D. Permutation Game
time limit per test
2 seconds
memory limit per test
256 megabytes
input
standard input
output
standard output

Bodya and Sasha found a permutation $$$p_1,\dots,p_n$$$ and an array $$$a_1,\dots,a_n$$$. They decided to play a well-known "Permutation game".

A permutation of length $$$n$$$ is an array consisting of $$$n$$$ distinct integers from $$$1$$$ to $$$n$$$ in arbitrary order. For example, $$$[2,3,1,5,4]$$$ is a permutation, but $$$[1,2,2]$$$ is not a permutation ($$$2$$$ appears twice in the array), and $$$[1,3,4]$$$ is also not a permutation ($$$n=3$$$ but there is $$$4$$$ in the array).

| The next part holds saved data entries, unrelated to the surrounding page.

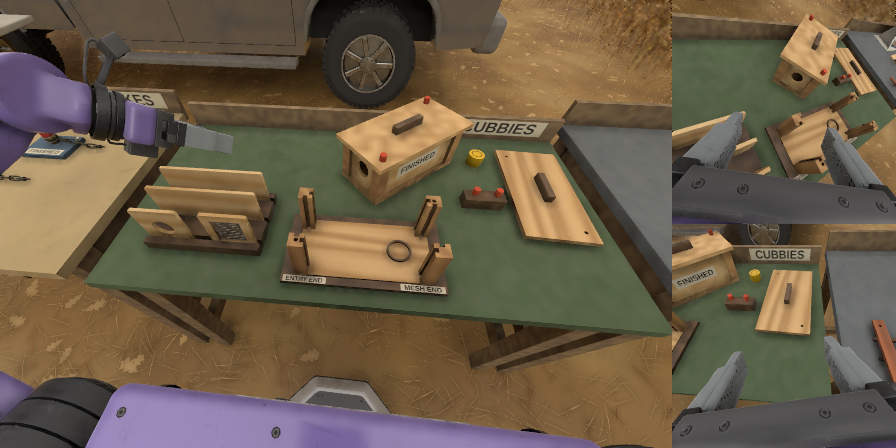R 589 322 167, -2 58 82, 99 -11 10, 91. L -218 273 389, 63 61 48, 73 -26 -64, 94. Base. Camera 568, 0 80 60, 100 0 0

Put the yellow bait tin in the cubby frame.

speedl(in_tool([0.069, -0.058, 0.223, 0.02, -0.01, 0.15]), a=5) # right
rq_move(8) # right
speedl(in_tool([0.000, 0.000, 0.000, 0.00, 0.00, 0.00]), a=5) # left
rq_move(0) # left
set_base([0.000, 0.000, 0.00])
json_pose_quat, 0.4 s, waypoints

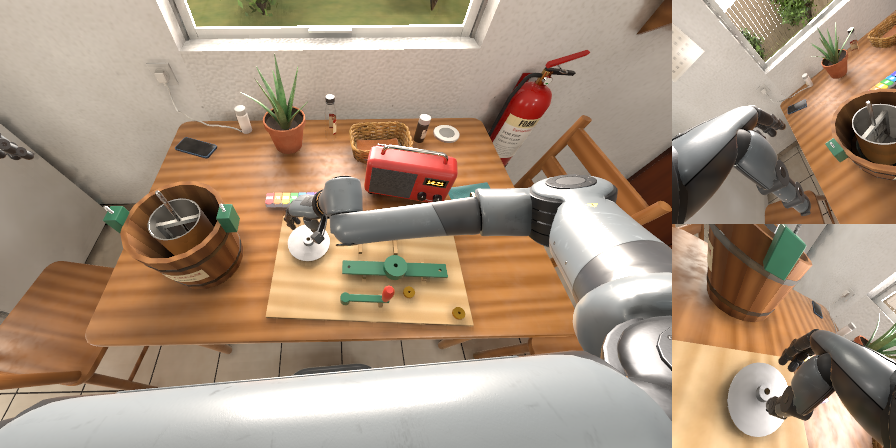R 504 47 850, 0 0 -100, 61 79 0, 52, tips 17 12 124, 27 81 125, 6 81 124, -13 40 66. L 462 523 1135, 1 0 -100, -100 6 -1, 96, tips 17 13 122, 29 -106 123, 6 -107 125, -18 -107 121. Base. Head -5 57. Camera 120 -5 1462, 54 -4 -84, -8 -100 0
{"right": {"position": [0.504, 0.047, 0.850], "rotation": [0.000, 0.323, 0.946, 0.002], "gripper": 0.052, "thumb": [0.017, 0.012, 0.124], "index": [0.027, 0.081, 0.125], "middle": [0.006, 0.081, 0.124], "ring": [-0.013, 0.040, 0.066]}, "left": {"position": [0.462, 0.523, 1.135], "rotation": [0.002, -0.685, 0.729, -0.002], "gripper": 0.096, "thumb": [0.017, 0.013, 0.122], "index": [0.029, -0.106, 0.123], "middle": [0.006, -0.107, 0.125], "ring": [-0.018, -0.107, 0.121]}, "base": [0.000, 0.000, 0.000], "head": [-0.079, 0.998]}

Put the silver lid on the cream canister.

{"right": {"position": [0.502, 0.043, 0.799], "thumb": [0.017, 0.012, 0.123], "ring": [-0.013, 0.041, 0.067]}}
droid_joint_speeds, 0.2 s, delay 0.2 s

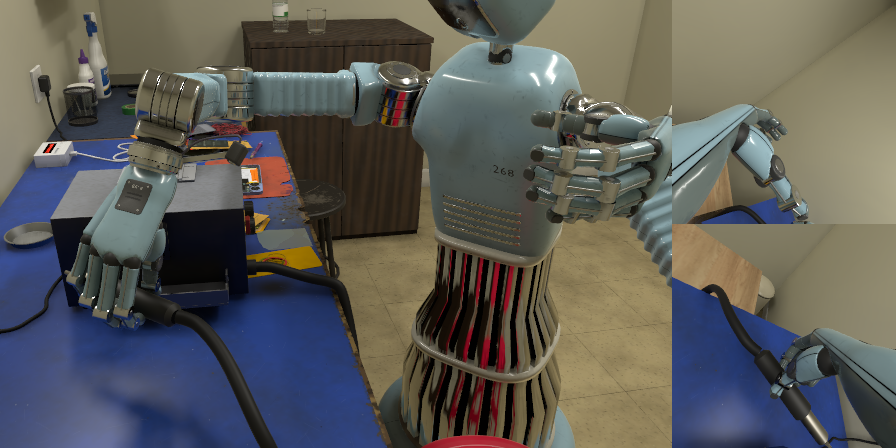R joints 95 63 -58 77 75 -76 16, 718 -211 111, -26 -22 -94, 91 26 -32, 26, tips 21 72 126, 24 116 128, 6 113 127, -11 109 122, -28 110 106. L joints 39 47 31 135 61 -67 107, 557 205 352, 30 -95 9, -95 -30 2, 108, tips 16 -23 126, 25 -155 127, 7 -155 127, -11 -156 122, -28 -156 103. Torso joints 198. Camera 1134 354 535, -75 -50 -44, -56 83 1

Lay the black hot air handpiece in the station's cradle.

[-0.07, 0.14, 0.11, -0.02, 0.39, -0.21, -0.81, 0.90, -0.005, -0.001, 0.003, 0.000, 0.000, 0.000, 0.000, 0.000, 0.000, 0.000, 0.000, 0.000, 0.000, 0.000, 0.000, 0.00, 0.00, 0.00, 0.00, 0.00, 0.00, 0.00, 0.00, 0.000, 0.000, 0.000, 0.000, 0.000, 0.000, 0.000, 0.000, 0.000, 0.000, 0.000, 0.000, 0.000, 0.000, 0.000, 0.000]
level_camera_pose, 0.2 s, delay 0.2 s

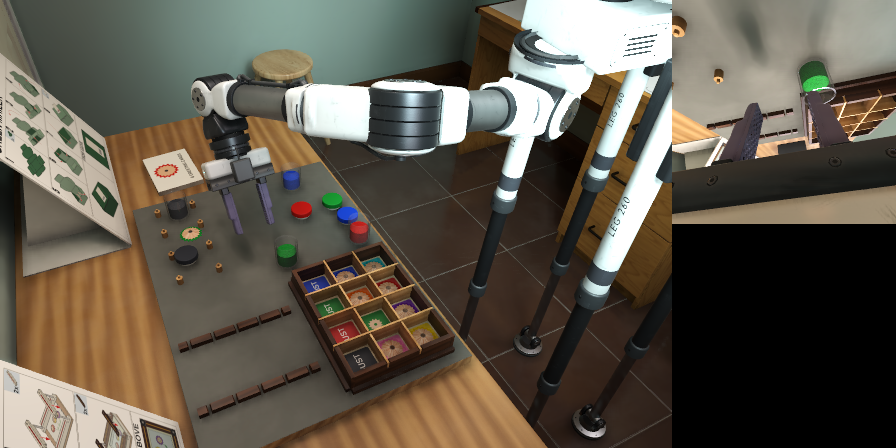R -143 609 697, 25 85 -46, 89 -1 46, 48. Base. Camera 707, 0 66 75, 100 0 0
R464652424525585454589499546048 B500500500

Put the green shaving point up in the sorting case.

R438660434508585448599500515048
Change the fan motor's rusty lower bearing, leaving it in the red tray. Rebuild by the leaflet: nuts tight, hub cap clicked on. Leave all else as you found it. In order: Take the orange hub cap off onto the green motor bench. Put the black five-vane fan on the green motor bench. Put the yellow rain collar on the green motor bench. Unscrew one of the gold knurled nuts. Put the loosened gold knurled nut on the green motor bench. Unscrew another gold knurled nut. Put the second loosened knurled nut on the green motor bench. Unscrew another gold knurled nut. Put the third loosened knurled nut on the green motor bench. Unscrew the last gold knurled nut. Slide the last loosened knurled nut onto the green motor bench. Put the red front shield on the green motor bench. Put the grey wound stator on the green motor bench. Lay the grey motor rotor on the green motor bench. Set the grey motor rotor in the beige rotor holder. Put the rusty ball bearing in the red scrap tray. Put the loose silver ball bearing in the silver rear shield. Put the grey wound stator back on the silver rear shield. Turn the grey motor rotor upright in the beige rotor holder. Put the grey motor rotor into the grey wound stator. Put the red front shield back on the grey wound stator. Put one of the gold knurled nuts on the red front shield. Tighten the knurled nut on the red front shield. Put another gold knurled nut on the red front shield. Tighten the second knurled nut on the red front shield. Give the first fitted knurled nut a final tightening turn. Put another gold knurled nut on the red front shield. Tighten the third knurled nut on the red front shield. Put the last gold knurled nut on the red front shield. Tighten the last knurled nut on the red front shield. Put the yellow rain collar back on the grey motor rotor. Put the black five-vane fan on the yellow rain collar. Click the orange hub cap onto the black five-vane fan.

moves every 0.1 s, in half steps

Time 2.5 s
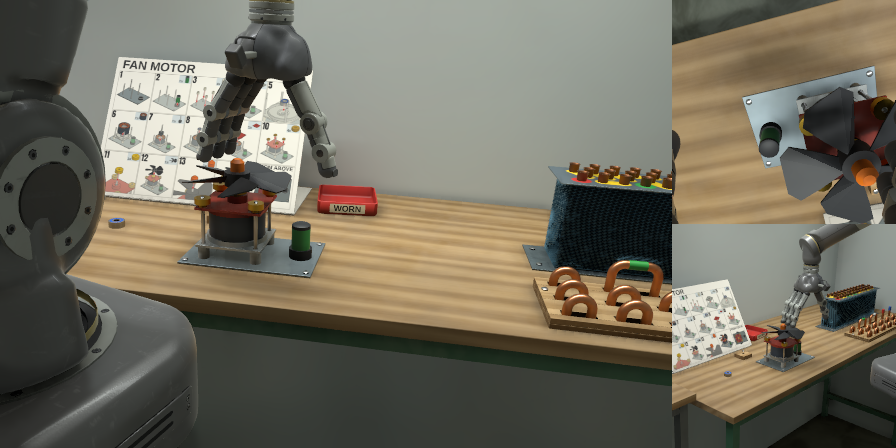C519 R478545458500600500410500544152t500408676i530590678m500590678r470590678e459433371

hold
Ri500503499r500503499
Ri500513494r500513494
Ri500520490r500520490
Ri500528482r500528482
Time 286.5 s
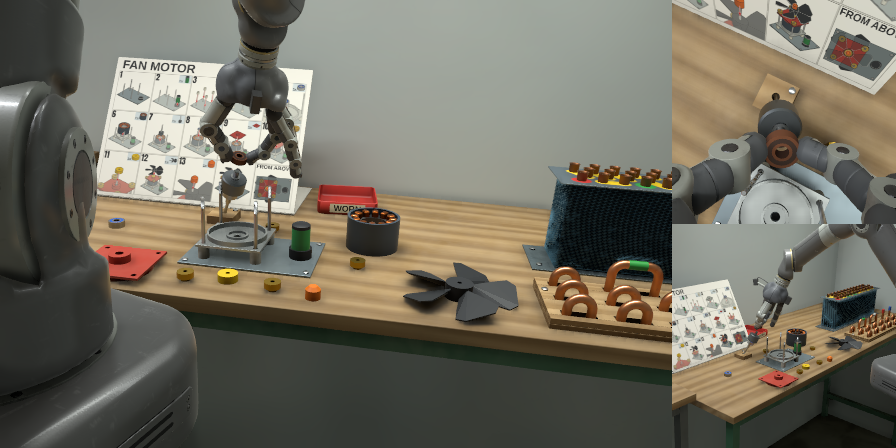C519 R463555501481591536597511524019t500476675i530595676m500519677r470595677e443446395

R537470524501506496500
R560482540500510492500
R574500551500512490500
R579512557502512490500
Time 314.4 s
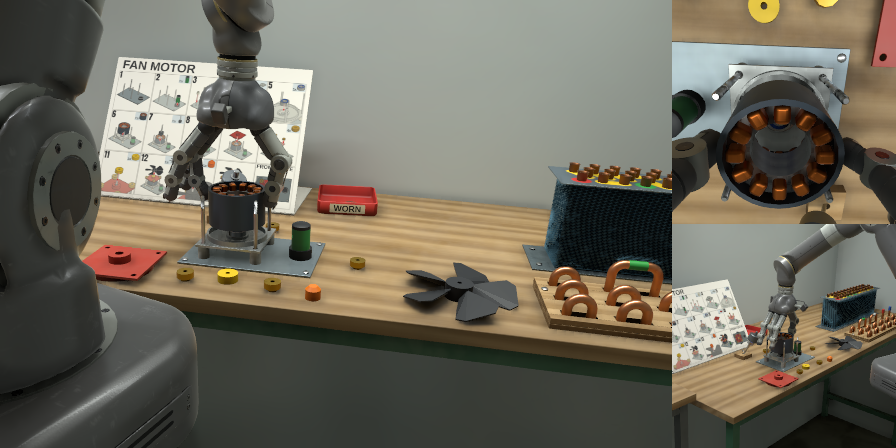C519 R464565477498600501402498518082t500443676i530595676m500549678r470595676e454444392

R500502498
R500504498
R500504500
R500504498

Both of them chose a starting position in the permutation.

The game lasts $$$k$$$ turns. The players make moves simultaneously. On each turn, two things happen to each player:

  • If the current position of the player is $$$x$$$, his score increases by $$$a_x$$$.
  • Then the player either stays at his current position $$$x$$$ or moves from $$$x$$$ to $$$p_x$$$.
The winner of the game is the player with the higher score after exactly $$$k$$$ turns.

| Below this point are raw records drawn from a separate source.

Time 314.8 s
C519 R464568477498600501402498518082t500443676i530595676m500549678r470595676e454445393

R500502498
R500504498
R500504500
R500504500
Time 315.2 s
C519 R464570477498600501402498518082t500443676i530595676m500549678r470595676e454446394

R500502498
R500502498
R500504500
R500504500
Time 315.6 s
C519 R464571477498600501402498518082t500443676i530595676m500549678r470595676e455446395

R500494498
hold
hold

Knowing Bodya's starting position $$$P_B$$$ and Sasha's starting position $$$P_S$$$, determine who wins the game if both players are trying to win.

Input

The first line contains a single integer $$$t$$$ ($$$1\le t\le 10^4$$$) — the number of testcases.

The first line of each testcase contains integers $$$n$$$, $$$k$$$, $$$P_B$$$, $$$P_S$$$ ($$$1\le P_B,P_S\le n\le 2\cdot 10^5$$$, $$$1\le k\le 10^9$$$) — length of the permutation, duration of the game, starting positions respectively.

The next line contains $$$n$$$ integers $$$p_1,\dots,p_n$$$ ($$$1 \le p_i \le n$$$) — elements of the permutation $$$p$$$.

The next line contains $$$n$$$ integers $$$a_1,\dots,a_n$$$ ($$$1\le a_i\le 10^9$$$) — elements of array $$$a$$$.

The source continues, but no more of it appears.